Egypt and Sudan have consistently failed to convince Ethiopia to sign a formal agreement governing the dam’s filling and operation, as well as its mode of operation during drought years with little rainfall. As a result, the quantity of water released by Addis Abeba to downstream nations would be reduced.
According to Ashok Swain, professor of peace and conflict research at Uppsala University in Sweden and UNESCO chair of international water cooperation, Ethiopia’s goal in exporting electricity to South Sudan is to get as many regional allies to support its unilateral construction of the GERD and fill up the dam as possible.
He said that Ethiopia aspires to include South Sudan in the GERD process so that it is not alone in its conflict with Egypt and Sudan.
“When the solution to the GERD problem requires a multilateral approach across three Blue Nile riparian nations,” Swain stated, “Ethiopia again unilaterally pushes ahead and strikes a contract, bringing in a new participant to this very contentious dialogue.”
“Only a few months remain for the dam reservoir’s third filling, and there is still no agreement among the riparian nations,” he continued. The admission of South Sudan would only complicate the negotiations.”
Ethiopia plans to fill the GERD for the third time this rainy season, which began in July, despite stalled discussions with Egypt and Sudan, both of whom are concerned that the dam project could negatively impact the flow of Nile River waters.
Ethiopia announced the completion of the dam’s reservoir’s second filling on July 19, 2021, with a capacity of 13.5 billion cubic meters, in addition to the 4.9 billion cubic meters held in the first filling in July 2020. Despite the fact that Egypt and Sudan have both denied the completion of these two phases in the absence of an agreement.

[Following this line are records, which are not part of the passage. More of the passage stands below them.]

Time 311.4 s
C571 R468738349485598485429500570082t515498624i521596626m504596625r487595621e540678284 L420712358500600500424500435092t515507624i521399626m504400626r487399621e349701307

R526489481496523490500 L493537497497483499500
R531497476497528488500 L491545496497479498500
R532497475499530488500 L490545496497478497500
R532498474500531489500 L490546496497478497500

In February, Ethiopia also announced the dam’s first partial operation through limited electricity generation, a move that the two downstream countries also condemned as a violation of the three countries’ Declaration of Principles agreement, which prohibits any of them from taking unilateral measures in the use of the river’s water.
Lashitew, on the other hand, feels that Ethiopia’s supply of energy to South Sudan would have little effect on the GERD discussions. “The overall power export to South Sudan will be less than 8% of the GERD’s total producing capacity,” he stated. Negotiations [about GERD] are not going well right now, but I doubt this discovery will make matters worse.”
“A peaceful conclusion for a shared and equitable use of the Nile is critical for regional stability and economic integration,” he continued.
The African Union’s (AU) repeated attempts to resolve the GERD dispute have failed since June 2020 to broker a deal to end the stalemate in negotiations between the three countries, with its most recent round taking place in Kinshasa, the Democratic Republic of Congo’s capital, in April 2021, which did not result in an agreement to resume negotiations. Following then, the parties shared blame for the stymied discussions.
Despite Addis Abeba’s opposition, Cairo and Khartoum were able to get the dam issue on the agenda of the United Nations Security Council last summer. Following that, the Security Council issued a presidential statement urging the three nations to restart their discussions under the auspices of the AU, which has subsequently attempted to reopen negotiations but has been unsuccessful.
However, Egypt and Sudan remain hopeful that the stalled discussions with Ethiopia would be resumed before the dam’s reservoir is filled for the third time.
Swain, on the other hand, is pessimistic about the success of a negotiated agreement before the filling begins this year. “Political instability in Sudan and the West’s emphasis on Ukraine have allowed Ethiopia greater free space to pursue its unilateral filling of the GERD reservoir,” he added.